How fanatic are you about elimination of duplicate code?
Personally, whenever I see duplicate code, either in testing code or production, I tend to refactor the duplication away. The only exception I make are these:
- Sometimes the reduction in duplication is very minimal, because the newly refactored method have too many parameters to be actually useful / readable.
- Sometimes, in test code, when several tests use the same piece of code that's not really a coherent flow I leave the duplication alone (but not always - depending on the dup size).
We work at it. It really helps to have a tool that detects such duplication; regardless of best intentions, it happens because one doesn't think, or there's a tight schedule, etc.
The CloneDR finds duplicate code, both exact copies and near-misses, across large source systems, parameterized by langauge syntax. It supports Java, C#, COBOL, C++, PHP and many other languages. We use it ourselves to help manage our own code.

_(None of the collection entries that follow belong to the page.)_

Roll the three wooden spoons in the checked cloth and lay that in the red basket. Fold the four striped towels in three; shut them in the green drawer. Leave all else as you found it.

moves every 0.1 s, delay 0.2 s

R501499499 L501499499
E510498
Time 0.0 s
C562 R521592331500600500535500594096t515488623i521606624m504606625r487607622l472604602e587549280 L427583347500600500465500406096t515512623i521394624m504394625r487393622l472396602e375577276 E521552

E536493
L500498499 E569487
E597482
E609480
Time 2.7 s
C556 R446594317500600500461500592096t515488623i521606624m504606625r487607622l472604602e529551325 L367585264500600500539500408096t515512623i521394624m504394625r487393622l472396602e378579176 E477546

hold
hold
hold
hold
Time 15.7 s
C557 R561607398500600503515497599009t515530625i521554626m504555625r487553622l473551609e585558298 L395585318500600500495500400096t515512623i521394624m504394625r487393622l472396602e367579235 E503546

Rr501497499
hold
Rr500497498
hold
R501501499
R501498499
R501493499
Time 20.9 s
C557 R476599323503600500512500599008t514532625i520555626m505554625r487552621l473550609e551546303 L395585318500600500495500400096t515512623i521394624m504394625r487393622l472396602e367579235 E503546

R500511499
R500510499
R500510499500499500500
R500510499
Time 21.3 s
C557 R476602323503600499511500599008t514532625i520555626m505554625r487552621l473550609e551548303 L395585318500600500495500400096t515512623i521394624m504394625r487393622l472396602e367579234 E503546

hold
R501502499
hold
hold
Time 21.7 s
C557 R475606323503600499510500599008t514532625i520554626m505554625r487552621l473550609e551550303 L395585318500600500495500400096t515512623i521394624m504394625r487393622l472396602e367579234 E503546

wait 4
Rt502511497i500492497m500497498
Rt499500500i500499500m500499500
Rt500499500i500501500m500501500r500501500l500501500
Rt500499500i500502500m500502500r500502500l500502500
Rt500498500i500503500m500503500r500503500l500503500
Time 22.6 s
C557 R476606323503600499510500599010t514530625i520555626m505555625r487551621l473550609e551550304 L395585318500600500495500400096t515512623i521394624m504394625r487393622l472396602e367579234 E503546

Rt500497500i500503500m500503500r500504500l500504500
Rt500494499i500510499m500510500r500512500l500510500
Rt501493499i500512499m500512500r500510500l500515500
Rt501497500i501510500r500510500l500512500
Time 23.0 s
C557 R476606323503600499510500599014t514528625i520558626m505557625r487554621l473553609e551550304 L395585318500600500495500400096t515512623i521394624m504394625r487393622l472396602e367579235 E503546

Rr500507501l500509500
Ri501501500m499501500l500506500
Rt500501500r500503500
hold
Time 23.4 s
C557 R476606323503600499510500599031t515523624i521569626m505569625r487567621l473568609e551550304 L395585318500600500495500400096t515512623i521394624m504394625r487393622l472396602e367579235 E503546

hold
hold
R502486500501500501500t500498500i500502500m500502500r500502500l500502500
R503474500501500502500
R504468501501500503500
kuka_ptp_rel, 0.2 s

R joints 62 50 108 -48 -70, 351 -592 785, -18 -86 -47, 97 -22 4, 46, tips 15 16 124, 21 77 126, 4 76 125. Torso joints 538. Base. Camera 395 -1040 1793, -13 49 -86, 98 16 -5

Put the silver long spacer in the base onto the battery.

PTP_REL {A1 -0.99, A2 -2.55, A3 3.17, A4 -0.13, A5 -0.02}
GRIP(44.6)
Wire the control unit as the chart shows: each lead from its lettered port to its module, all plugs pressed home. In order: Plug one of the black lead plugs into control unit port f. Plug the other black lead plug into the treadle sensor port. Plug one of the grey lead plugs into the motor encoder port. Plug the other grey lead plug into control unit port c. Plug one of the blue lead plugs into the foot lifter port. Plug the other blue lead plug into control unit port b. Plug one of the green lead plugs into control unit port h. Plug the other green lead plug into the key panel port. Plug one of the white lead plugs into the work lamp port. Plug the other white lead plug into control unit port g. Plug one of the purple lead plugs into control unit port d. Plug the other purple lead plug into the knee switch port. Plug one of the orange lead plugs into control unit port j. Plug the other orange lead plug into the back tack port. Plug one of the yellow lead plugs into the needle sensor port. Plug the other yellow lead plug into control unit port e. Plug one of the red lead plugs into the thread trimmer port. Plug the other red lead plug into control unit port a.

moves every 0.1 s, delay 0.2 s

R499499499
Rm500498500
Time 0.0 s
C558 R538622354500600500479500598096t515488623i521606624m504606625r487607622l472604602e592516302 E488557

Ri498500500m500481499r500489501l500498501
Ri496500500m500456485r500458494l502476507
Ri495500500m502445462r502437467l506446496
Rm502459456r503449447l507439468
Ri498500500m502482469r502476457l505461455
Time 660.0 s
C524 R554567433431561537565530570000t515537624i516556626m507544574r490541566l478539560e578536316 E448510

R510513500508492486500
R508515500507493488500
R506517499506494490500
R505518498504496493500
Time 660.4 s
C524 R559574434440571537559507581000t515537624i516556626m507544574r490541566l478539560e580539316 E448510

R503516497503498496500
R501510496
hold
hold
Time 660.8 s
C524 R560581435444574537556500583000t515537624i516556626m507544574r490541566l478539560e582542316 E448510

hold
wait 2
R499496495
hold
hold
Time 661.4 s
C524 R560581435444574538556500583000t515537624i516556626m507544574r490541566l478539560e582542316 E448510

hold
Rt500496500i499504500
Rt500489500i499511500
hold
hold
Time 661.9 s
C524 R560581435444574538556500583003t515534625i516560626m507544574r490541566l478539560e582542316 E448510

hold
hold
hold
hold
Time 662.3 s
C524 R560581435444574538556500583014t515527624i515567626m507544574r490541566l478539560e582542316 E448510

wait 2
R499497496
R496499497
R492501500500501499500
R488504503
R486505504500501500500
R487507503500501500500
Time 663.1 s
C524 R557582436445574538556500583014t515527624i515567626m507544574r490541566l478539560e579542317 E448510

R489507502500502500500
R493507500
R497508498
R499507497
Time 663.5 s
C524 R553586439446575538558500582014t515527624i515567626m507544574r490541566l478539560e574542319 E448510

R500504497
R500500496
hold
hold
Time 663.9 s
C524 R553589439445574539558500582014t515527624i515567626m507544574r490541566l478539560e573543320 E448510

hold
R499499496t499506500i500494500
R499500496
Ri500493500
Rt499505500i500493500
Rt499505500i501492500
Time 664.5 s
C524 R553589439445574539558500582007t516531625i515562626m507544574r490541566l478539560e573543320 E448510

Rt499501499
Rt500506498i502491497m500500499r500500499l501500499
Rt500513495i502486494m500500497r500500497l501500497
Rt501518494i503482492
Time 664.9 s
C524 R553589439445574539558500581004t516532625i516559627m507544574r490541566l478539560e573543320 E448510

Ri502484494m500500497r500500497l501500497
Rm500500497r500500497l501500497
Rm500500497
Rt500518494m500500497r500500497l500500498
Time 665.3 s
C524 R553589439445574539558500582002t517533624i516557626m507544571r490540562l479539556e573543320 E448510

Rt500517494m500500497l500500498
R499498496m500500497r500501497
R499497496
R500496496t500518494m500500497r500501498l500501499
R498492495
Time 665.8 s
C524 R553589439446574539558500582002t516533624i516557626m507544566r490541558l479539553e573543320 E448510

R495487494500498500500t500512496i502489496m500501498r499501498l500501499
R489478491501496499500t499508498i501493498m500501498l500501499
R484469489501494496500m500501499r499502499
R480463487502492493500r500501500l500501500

Since duplication lends to copy-paste I always try to avoid duplication or refactor where there is already duplication in existing code.
I was pretty fanatical to begin with, but a recent experience has probably made me more so, and given me another set of tools to use. Specifically, algorithms/concepts from bio-informatics. In a new position we are updating the web UI to use CSS driven layout instead of tables, so I am analyzing 700 existing JSP files. I put all the lines of code into a database and of 100K total lines, fewer than 20K were unique. Then I represent each file as a sequence of line ids, and find the common subsequences of 2 or more lines; the longest was almost 300 lines duplicated between a couple of JSP files, and egregious case of cut and past. That's where I stand now, but my next plan is to re-represent the files as a sequence of line_id's OR (common) subsequence_id's, sort them, and then perform a Levenshtein comparison of files contiguous to one another within the sort order. This should help in fuzzy matching of files that not just contain common subsequences, but subsequences that are off by one and such.
I used to be pretty laissez faire about it - obviously try to avoid duplication where ever possible, but if you need to just copy the occasional 15 lines of code from here to there to save an afternoon's refactoring, that's probably okay as long as you don't make a habit of it.
Then I started my current job.
The guy who wrote most of this codebase before me took the "premature optimization is the root of all evil" line to it's ludicrous extreme. Example: there were at least five different places in the app that computed the size for a thumbnail of an uploaded graphic. This seemed like the kind of thing I could rationalize, until I realized that thumbnails from all 5 "paths" were being displayed on the same screen - and each function was doing the math a slightly different way, and getting slightly different results. They had all started as copy-pastes, but had each been hot-rodded over a year or so until we got to where I found it.
So, THAT all got refactored. And now I'm a dupe-removal fanatic.
I consider it the single most important indicator of a good programmer. If you can write fully factored code--then almost by definition it's good code.
It seems like nearly all other programming practices are just ways to get your code DRY.
This is a bit of an overstatement, but not too much. Between being DRY and making your interfaces as stable and minimal as possible (Separation of Concerns) you're on your way to being an actual Software Engineer and not a Programmer/Hacker..
I always try to first think why this code is duplicated. Most of the time, the answer is lazyness/ignorance/etc, and I refactor. But, just once in a while, the case where the duplication is actually valid shows up. What I am talking about here is two pieces of code that are semantically unrelated, but just happen to have the same (or similar) implementation at the moment. Consider for instance business rules for completely unrelated (actual) processes. The rules may be equal one day, and then the next day one of them changes. You better hope that they are not represented by the same piece of code, or pray that the developer doing the modification can spot what is going on (unit tests, anyone?)).